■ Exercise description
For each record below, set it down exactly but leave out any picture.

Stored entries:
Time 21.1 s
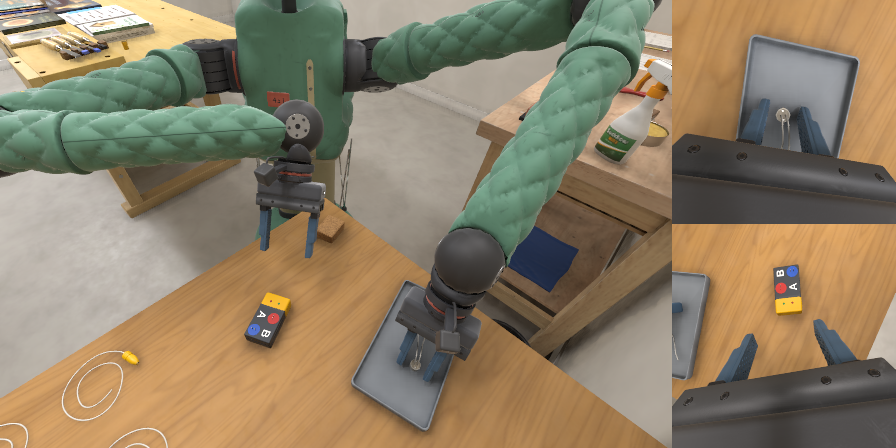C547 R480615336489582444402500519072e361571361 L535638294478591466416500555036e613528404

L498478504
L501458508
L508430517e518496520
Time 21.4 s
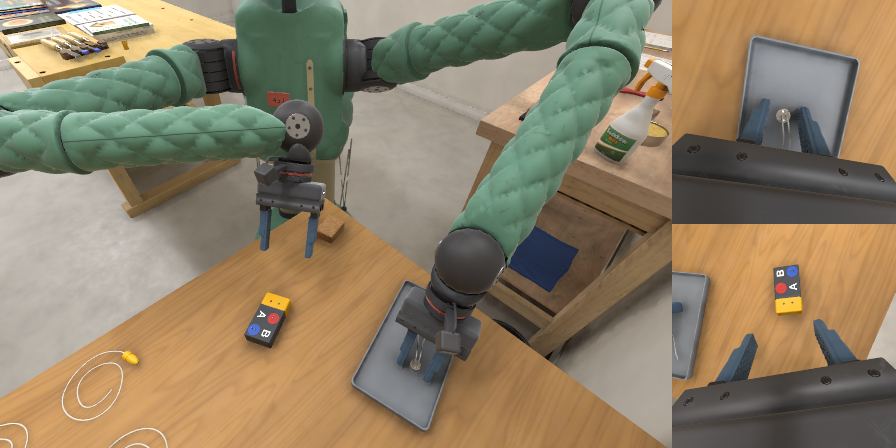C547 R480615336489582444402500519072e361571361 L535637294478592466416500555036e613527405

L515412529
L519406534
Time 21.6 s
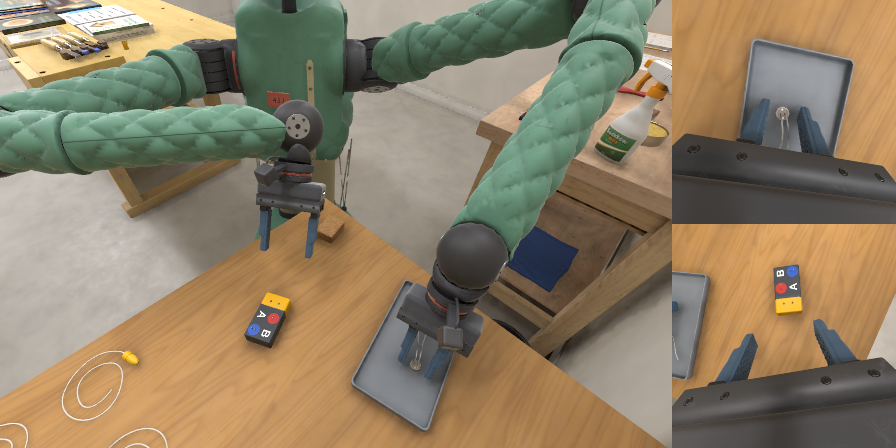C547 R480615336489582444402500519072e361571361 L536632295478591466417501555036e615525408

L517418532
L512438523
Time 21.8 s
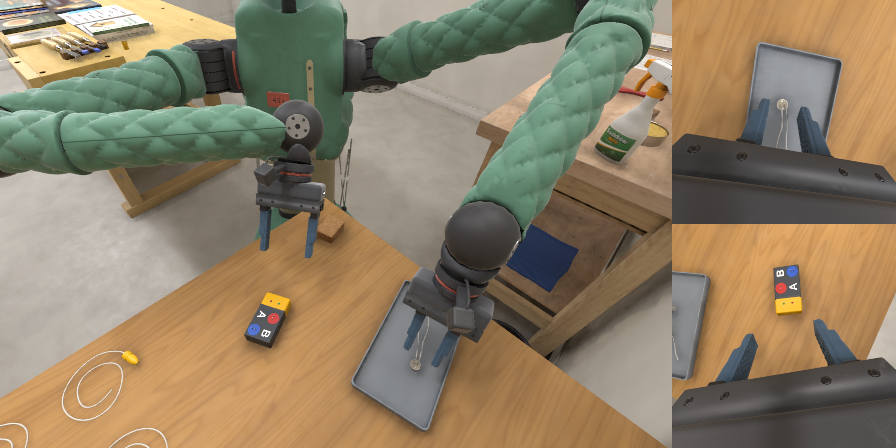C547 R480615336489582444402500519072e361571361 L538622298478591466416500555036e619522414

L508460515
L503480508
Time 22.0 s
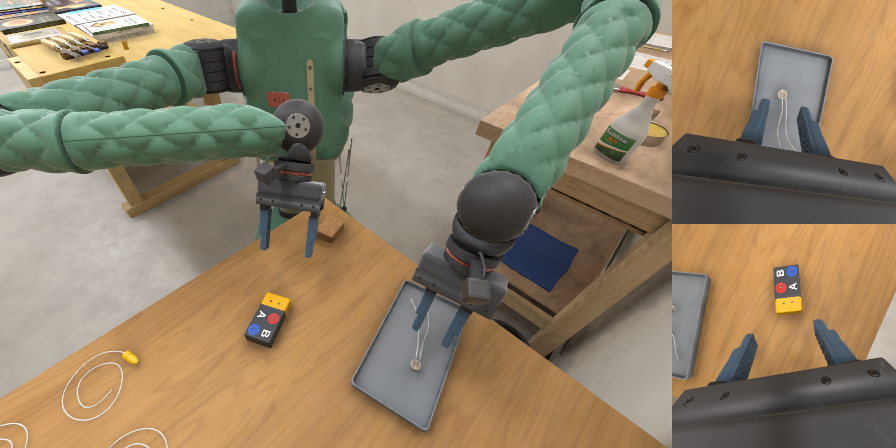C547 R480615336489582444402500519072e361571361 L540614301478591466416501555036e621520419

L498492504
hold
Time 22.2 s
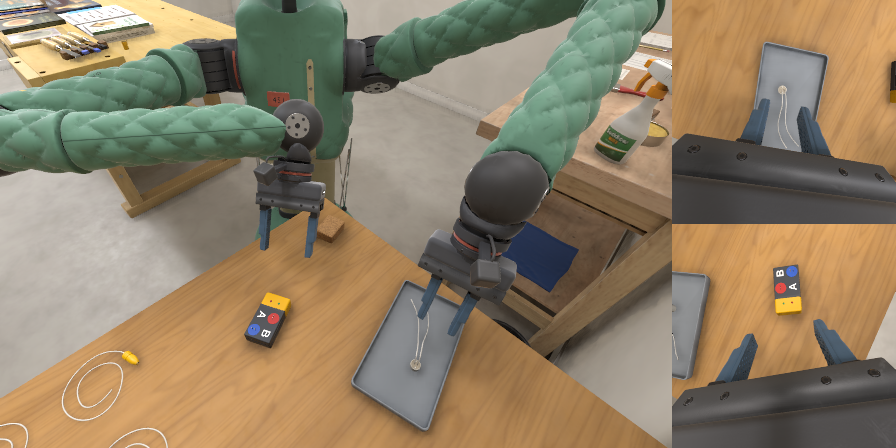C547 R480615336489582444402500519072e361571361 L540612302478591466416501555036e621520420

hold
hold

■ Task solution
Time 21.1 s
C547 R480615336489582444402500519072e361571361 L535638294478591466416500555036e613528404

L498478504
L501458508
L508430517e518496520
Time 21.4 s
C547 R480615336489582444402500519072e361571361 L535637294478592466416500555036e613527405

L515412529
L519406534
Time 21.6 s
C547 R480615336489582444402500519072e361571361 L536632295478591466417501555036e615525408

L517418532
L512438523
Time 21.8 s
C547 R480615336489582444402500519072e361571361 L538622298478591466416500555036e619522414

L508460515
L503480508
Time 22.0 s
C547 R480615336489582444402500519072e361571361 L540614301478591466416501555036e621520419

L498492504
hold
Time 22.2 s
C547 R480615336489582444402500519072e361571361 L540612302478591466416501555036e621520420

hold
hold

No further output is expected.